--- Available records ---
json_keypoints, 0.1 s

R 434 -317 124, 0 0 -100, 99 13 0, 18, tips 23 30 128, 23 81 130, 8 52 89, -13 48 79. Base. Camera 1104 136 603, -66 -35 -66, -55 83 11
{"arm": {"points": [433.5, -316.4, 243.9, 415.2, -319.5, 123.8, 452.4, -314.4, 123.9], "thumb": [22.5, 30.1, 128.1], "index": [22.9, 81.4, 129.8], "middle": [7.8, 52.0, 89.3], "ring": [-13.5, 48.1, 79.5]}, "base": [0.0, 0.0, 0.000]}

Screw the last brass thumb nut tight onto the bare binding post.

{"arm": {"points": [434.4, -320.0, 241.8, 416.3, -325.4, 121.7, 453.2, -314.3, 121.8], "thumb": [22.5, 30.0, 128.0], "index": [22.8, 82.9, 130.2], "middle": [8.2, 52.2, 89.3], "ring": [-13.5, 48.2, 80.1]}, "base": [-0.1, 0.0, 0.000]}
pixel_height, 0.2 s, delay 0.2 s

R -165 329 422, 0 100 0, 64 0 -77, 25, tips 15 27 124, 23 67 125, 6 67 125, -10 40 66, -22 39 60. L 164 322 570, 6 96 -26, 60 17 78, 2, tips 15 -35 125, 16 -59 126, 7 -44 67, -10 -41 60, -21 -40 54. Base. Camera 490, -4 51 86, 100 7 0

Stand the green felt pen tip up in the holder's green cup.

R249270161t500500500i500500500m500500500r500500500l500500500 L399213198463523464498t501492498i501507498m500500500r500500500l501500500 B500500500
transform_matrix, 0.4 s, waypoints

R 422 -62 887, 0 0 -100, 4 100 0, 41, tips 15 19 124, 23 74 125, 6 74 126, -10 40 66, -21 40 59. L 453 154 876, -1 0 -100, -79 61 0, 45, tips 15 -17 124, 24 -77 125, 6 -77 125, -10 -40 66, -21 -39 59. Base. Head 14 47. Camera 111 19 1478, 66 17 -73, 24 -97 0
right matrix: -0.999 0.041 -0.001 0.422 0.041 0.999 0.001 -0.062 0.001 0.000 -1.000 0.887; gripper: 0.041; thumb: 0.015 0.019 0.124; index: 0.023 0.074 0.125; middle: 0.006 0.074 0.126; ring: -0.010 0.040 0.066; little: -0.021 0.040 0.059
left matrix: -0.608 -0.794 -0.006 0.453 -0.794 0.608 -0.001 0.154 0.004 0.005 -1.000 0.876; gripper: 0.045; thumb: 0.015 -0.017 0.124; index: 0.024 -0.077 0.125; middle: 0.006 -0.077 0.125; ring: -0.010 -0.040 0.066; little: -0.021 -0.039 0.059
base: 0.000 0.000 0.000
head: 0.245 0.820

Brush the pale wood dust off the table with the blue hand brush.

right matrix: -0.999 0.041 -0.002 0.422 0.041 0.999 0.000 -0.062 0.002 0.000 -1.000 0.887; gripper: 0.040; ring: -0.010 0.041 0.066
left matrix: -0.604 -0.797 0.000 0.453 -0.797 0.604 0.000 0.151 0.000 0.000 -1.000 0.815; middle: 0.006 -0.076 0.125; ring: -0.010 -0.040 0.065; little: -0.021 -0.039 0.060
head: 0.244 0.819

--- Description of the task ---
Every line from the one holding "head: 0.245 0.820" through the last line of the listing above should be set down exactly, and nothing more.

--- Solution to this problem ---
head: 0.245 0.820

Brush the pale wood dust off the table with the blue hand brush.

right matrix: -0.999 0.041 -0.002 0.422 0.041 0.999 0.000 -0.062 0.002 0.000 -1.000 0.887; gripper: 0.040; ring: -0.010 0.041 0.066
left matrix: -0.604 -0.797 0.000 0.453 -0.797 0.604 0.000 0.151 0.000 0.000 -1.000 0.815; middle: 0.006 -0.076 0.125; ring: -0.010 -0.040 0.065; little: -0.021 -0.039 0.060
head: 0.244 0.819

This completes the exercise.